The directive will impact some 27,000 of the 80,000 people still displaced after the accident, which was the worst nuclear disaster in Japanese history. The meltdown in three of the nuclear plant’s reactors was caused by a magnitude 9 earthquake which struck off the coast of Japan and triggered a powerful tsunami that killed over 18,000 people and leveled one million buildings.

A survey conducted last year by the government found that over half of Fukushima’s former residents said they wouldn’t return, with fears of radiation among the main reasons cited. Former citizens were also worried about the safety of the nuclear plant, which will take 40 years to dismantle. Earlier this week, the company charged with cleaning up the site said its efforts to probe the site fail repeatedly due to massively high levels of radiation.

But radiation isn’t the only threat facing those who are being forced to return.

According to the New York Times, hundreds of toxic wild boars have been roaming the region and while boar is a delicacy in Japan, no one will want to eat these animals. According to tests conducted by the Japanese government, some boars contain radioactive material 300 times higher than safety standards.

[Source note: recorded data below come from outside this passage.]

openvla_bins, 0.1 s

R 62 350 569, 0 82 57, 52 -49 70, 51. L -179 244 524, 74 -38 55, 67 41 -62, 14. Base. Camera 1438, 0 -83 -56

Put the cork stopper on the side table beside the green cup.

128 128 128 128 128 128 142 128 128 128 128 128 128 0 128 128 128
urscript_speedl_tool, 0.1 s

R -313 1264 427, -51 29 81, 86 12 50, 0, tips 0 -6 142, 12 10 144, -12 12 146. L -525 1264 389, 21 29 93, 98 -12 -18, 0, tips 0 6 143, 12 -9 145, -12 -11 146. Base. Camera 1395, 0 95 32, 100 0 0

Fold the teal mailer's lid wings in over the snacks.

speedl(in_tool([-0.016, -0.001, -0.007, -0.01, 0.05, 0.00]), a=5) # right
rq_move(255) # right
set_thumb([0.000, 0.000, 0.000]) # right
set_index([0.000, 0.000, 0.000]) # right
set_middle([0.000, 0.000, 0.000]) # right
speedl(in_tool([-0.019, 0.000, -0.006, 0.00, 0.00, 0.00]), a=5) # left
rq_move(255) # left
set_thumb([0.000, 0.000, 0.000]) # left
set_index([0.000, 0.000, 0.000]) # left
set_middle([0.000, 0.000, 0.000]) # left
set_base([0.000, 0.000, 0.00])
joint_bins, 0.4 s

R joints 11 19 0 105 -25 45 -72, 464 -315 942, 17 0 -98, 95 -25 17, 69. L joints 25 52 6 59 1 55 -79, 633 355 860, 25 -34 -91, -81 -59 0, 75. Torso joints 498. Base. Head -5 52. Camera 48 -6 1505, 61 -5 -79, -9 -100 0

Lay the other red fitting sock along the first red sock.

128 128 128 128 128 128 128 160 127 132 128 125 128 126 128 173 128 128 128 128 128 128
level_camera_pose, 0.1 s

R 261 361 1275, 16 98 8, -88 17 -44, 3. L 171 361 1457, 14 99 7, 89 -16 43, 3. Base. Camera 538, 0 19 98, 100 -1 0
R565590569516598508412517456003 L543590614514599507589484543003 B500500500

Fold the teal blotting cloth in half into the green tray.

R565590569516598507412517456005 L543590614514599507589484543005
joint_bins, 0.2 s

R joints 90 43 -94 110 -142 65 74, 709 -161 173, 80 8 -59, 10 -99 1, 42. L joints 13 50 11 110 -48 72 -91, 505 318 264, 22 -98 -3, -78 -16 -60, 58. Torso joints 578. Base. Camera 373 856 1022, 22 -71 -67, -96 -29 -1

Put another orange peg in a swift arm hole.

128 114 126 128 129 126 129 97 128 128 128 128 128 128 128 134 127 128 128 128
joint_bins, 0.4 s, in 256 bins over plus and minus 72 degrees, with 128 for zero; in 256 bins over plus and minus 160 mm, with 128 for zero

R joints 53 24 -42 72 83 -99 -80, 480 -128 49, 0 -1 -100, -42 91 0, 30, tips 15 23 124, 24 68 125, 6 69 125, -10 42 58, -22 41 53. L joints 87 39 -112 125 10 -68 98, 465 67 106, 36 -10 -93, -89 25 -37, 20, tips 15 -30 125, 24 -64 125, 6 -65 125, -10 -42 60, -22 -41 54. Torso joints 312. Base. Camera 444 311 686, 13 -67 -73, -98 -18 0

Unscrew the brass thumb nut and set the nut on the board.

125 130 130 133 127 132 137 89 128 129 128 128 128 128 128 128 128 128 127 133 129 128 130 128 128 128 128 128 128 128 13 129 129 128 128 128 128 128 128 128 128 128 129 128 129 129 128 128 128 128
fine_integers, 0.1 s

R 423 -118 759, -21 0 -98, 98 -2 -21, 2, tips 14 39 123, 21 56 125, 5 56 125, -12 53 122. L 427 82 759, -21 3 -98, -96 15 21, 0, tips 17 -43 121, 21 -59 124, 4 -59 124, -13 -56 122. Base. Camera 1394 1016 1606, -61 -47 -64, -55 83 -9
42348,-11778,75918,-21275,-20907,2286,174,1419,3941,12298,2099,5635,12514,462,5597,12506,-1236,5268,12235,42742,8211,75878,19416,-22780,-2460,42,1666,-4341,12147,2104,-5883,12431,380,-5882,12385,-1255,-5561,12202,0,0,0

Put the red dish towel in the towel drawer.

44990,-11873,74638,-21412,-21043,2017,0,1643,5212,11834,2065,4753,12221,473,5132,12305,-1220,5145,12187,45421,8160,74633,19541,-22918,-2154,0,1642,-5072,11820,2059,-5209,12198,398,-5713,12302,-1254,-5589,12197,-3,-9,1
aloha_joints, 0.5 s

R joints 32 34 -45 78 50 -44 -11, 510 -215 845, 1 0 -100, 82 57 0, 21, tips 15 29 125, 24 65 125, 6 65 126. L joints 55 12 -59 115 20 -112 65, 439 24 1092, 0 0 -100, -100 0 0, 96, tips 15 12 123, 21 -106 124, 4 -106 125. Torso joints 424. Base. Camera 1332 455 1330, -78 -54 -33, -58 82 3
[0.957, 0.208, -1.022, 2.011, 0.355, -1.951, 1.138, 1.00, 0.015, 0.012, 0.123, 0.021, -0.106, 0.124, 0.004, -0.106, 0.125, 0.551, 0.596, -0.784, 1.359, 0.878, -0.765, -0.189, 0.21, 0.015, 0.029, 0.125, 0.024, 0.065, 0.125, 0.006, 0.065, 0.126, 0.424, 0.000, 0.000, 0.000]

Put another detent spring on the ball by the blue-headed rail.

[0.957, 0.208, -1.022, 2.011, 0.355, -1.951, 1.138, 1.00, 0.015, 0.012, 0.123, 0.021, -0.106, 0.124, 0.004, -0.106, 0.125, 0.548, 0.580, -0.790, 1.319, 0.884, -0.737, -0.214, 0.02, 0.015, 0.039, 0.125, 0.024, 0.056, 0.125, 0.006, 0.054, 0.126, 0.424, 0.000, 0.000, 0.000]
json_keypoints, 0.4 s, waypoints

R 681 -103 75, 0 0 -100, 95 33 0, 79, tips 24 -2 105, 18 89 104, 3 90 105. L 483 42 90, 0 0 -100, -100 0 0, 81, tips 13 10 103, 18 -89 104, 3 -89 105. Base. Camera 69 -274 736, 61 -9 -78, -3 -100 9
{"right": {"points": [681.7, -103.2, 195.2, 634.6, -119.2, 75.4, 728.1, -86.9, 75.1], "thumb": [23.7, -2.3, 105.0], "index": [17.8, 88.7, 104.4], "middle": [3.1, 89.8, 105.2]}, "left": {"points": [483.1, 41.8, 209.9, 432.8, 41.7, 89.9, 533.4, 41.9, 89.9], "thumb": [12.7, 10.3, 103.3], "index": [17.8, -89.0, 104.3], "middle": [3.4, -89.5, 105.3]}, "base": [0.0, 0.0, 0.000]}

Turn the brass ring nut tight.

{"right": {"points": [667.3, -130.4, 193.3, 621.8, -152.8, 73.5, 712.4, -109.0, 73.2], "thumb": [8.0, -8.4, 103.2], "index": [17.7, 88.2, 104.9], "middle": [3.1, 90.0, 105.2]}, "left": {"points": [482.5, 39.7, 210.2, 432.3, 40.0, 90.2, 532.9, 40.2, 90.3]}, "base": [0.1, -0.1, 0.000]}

Boars are typically slow to approach humans, but according to officials monitoring the situation, the toxic boars near the Fukushima plant have become settled in abandoned homes and no longer fear humans — leading some to suggest they could attack those who return.

As well as radioactive wild boar, the area has become home to colonies of rats, which have taken over supermarkets, and packs of unkempt dogs roaming the streets. Just as happened in Chernobyl following its nuclear disaster in 1986, the evacuated areas has become a haven for all types of wildlife.